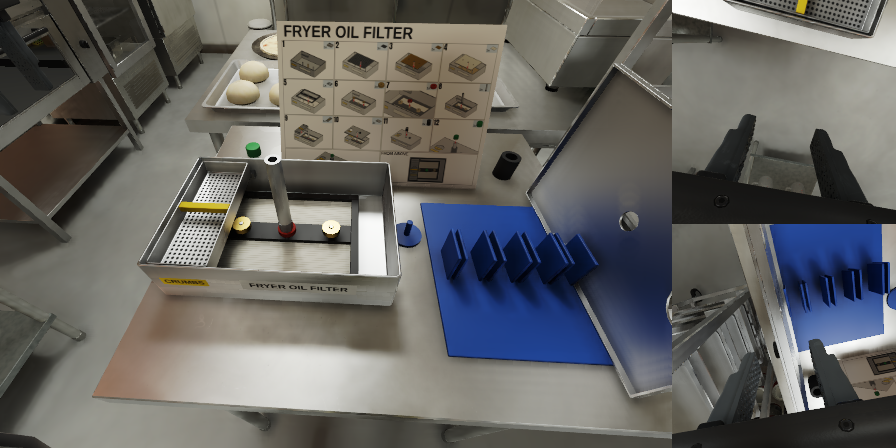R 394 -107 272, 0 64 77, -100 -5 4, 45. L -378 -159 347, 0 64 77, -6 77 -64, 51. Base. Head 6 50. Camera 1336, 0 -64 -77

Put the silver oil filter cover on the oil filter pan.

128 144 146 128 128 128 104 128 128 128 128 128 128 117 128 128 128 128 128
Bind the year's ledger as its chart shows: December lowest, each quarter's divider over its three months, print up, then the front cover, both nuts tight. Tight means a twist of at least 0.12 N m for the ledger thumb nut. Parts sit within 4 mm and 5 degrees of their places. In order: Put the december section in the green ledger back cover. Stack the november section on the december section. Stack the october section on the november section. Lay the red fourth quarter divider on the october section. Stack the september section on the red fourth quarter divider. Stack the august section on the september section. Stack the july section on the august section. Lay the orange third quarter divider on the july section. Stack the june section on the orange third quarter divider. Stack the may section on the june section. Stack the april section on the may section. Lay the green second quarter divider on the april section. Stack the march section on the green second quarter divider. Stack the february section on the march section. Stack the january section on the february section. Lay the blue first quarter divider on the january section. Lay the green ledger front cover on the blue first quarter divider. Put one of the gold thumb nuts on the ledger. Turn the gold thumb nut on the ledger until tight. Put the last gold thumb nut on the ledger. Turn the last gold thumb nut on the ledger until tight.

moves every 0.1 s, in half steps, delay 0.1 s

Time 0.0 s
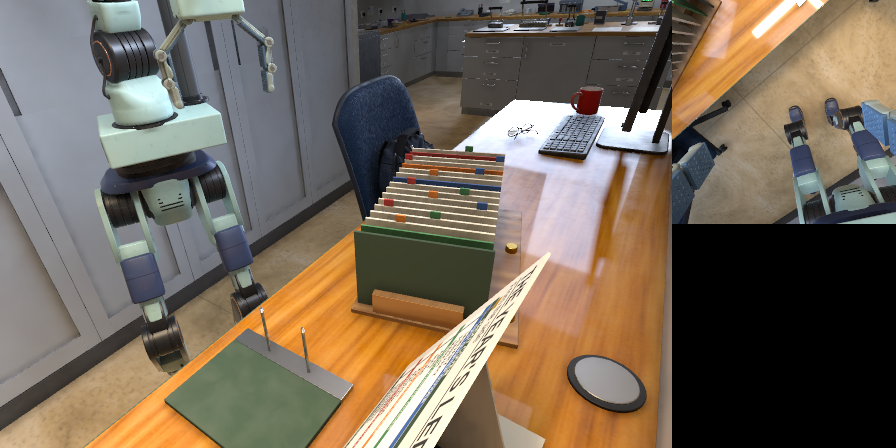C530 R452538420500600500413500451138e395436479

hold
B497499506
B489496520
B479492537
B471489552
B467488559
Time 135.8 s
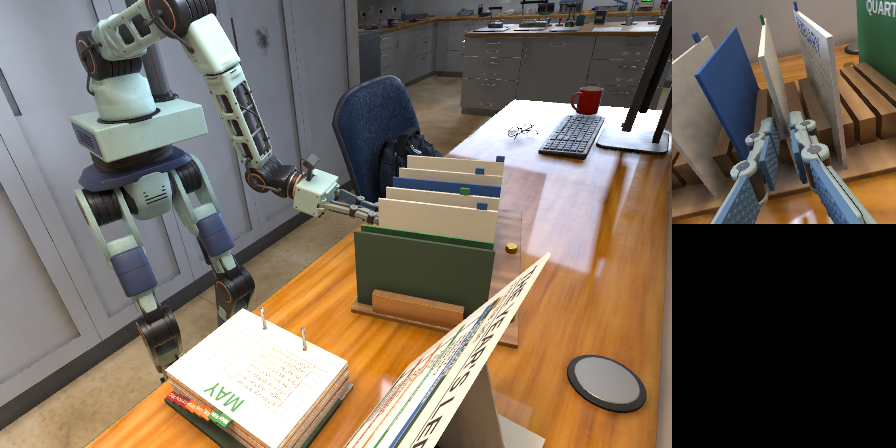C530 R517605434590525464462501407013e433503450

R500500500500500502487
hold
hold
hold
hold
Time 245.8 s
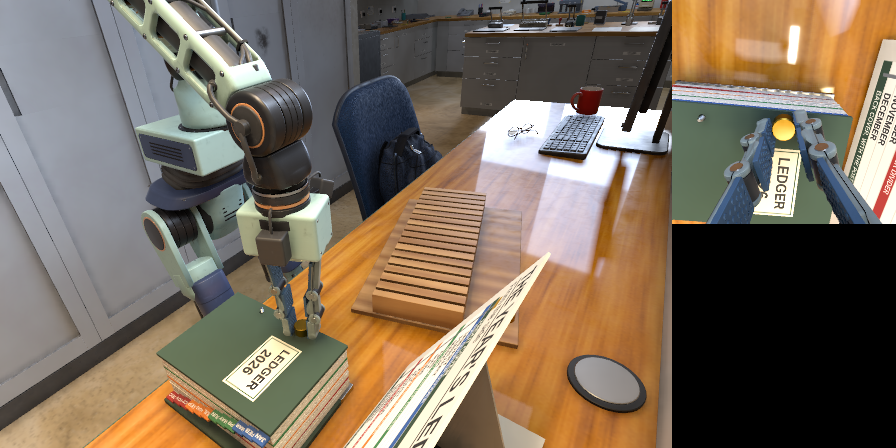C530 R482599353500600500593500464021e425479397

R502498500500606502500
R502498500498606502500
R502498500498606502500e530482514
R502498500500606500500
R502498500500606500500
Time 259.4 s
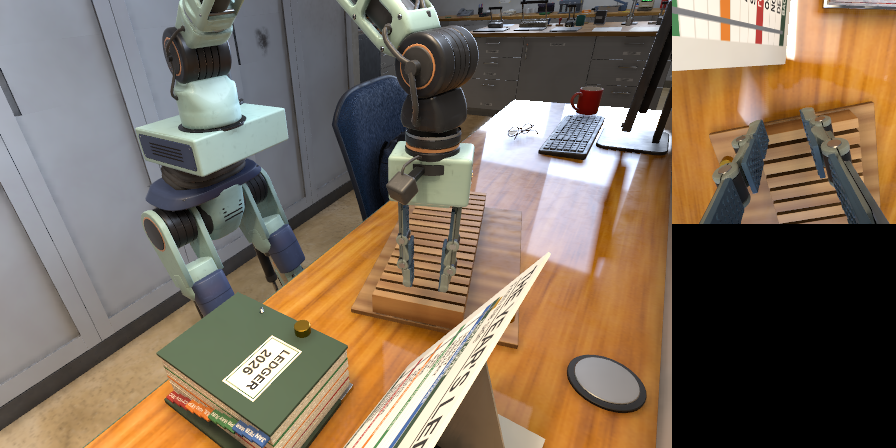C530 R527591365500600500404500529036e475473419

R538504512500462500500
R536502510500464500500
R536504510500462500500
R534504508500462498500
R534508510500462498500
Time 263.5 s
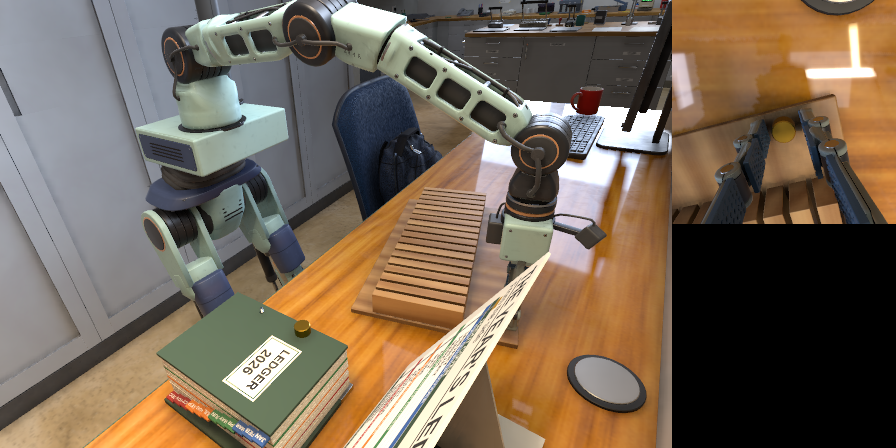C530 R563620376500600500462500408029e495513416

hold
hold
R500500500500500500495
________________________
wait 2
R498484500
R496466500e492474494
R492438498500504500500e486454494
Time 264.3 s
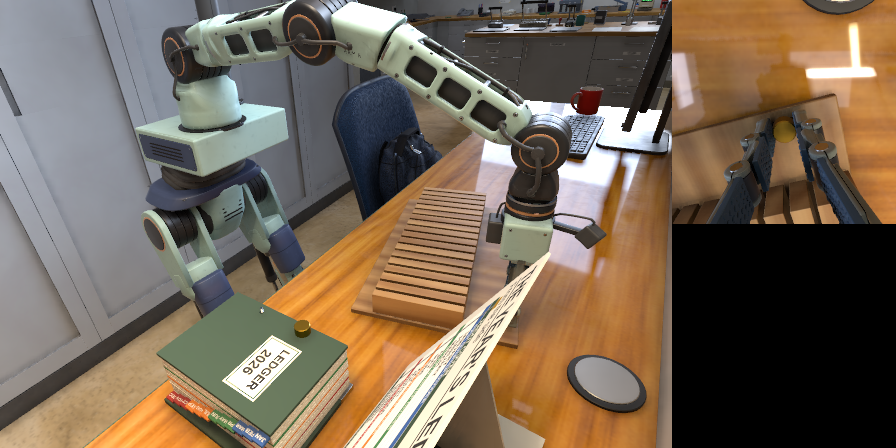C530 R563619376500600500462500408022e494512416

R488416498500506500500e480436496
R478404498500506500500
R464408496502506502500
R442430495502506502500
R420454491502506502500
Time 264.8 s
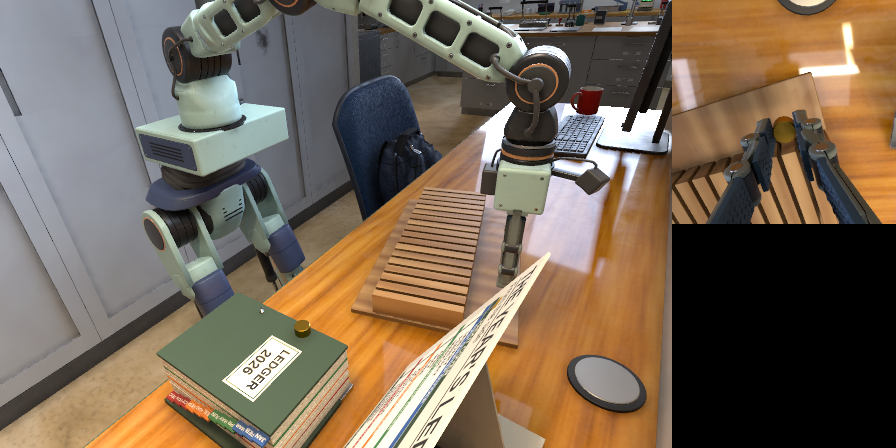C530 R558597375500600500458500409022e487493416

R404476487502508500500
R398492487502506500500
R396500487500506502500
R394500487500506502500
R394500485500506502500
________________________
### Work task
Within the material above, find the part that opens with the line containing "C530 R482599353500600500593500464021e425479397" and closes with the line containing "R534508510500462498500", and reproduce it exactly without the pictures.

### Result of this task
C530 R482599353500600500593500464021e425479397

R502498500500606502500
R502498500498606502500
R502498500498606502500e530482514
R502498500500606500500
R502498500500606500500
Time 259.4 s
C530 R527591365500600500404500529036e475473419

R538504512500462500500
R536502510500464500500
R536504510500462500500
R534504508500462498500
R534508510500462498500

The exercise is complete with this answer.